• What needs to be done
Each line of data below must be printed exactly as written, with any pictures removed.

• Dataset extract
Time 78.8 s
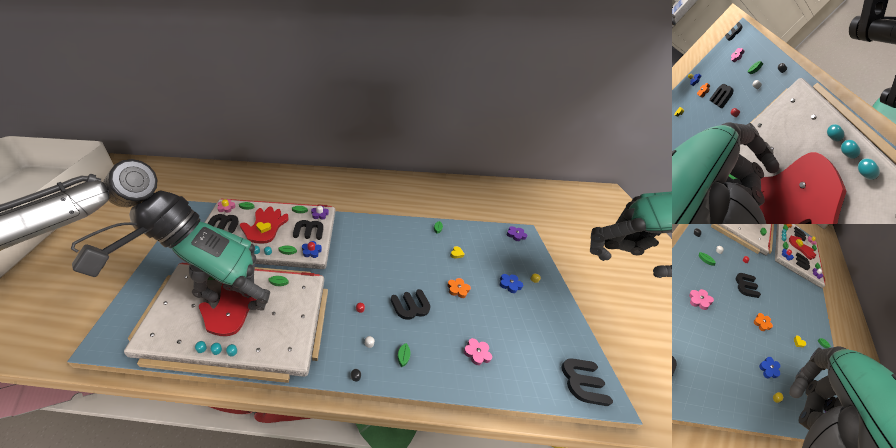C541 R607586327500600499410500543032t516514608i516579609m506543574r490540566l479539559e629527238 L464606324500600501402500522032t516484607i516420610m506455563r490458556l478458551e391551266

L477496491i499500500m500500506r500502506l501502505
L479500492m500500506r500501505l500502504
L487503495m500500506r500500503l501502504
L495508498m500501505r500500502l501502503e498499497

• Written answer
Time 78.8 s
C541 R607586327500600499410500543032t516514608i516579609m506543574r490540566l479539559e629527238 L464606324500600501402500522032t516484607i516420610m506455563r490458556l478458551e391551266

L477496491i499500500m500500506r500502506l501502505
L479500492m500500506r500501505l500502504
L487503495m500500506r500500503l501502504
L495508498m500501505r500500502l501502503e498499497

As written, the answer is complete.